Last night I dreamt that I missed running in a race with my best friend because I had spent 8 consecutive hours reading 700 pages of a mammoth version of Lolita. There was also a charter bus involved somehow.
If someone can explain...
I've started to think about this summer and all after. Actually, I've moved beyond thinking about it to being practical about it. I'm moving by the end of the summer. At least moving out of my parents' house. My philosophy towards moving is that it's better to move some place where I already have relationships. Not because I have a problem with making new friends but because now I am too popular and don't feel like adding anymore Mike's or Jessica's to my phone book (I have at least 6 Mike's already). Really, though, I think our relationships are pretty much the most important thing in our lives and maybe we should stop making career driven moves and instead make friend driven moves.
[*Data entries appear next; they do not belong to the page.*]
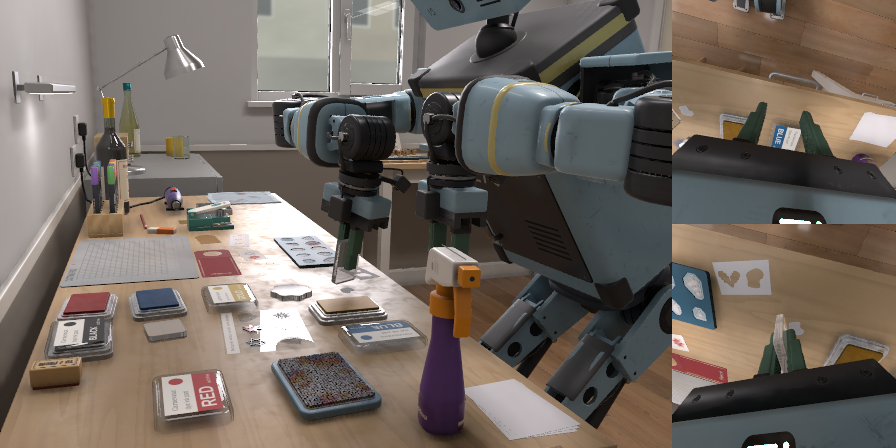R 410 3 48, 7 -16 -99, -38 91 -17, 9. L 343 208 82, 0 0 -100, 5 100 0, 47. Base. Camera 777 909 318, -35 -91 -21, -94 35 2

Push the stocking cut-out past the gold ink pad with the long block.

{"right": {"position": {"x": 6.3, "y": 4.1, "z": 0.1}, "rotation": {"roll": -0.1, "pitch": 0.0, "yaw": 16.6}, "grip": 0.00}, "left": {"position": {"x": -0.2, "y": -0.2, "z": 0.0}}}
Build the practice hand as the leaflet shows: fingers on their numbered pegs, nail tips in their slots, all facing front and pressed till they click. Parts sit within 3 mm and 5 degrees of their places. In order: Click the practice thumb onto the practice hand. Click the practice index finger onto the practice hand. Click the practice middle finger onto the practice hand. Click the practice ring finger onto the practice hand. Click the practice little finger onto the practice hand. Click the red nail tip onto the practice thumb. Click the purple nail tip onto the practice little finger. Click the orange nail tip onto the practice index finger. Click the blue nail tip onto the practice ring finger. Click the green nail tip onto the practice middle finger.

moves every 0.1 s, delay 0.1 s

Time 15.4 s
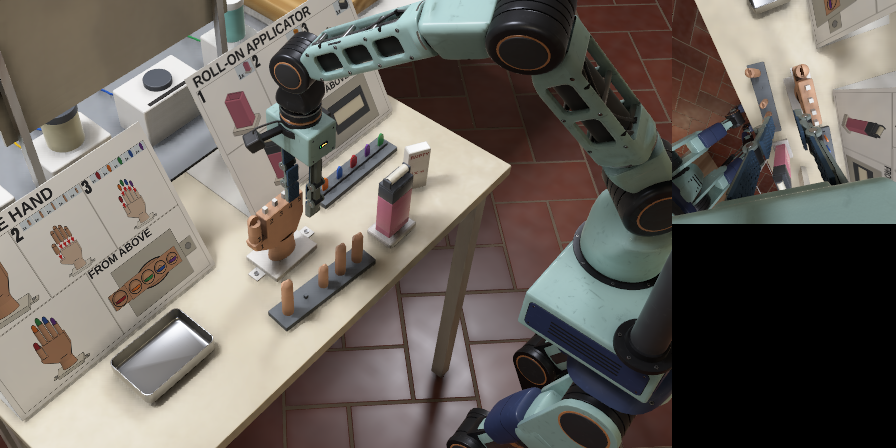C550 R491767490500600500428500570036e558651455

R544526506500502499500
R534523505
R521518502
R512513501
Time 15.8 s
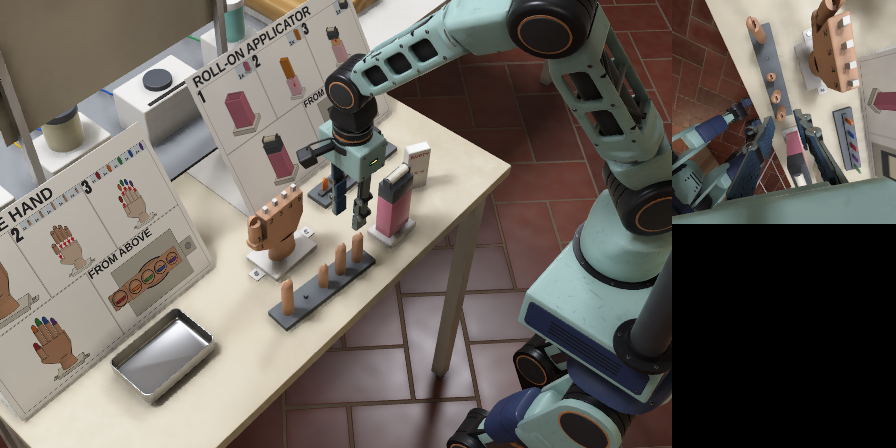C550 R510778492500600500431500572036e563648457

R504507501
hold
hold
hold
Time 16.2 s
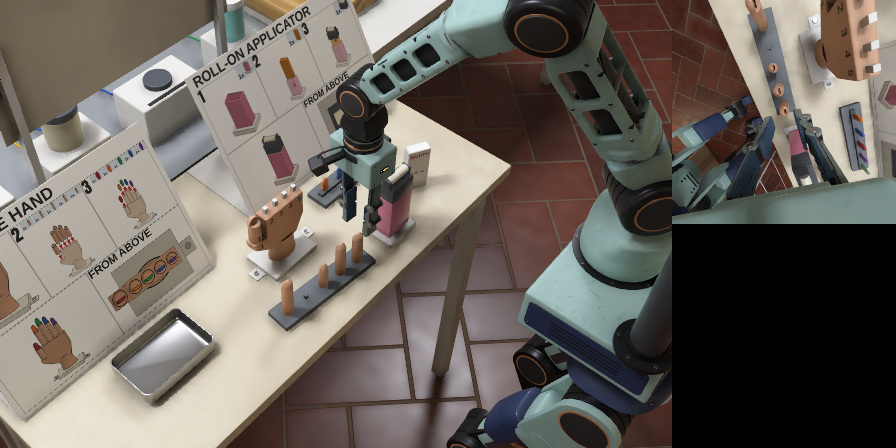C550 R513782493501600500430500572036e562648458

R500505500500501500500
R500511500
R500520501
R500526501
Don't get me wrong - I plan to uproot and spend several years pingponging across the country and maybe the world. I just feel that people are a more important factor than typically given credit as being. With that philosophy, there are now only two real places for me to be next year, here in Jersey or back in Michigan.
Michigan is cold.
I'm not ruling a return out of the picture, but as it happens, I have two job leads here in New Jersey. And one of my defining qualities is that I hate job searching. Really, I've been thinking about a list of things I hate, and I had about three, and now I have four. Well, actually, I can only remember two of the original three, so I guess I'm... still at three.
I put my resume in with one of these jobs tonight. I should have the other one in by the end of the week. It's weird, because it's only January, and the plan is not to be unemployed again until classes end in June (teacher aide jobs are not guaranteed year to year, though I believe it's the sort of hierarchy where seniority is a bonus). If I have to make a decision now, there are still a lot of months left until that decision will be implemented. And if I make a decision to pursue a certain job now, what about the opportunities that will open themselves up in between?
Still, it's nice to already have leads. And both leads are jobs I'd be interested in. And it would be nice if I had to do no more than follow these two through to June.
Also, job searching takes time away from the last two seasons of Alias. I can't imagine what sort of withdrawal I'm going to go through when I finish.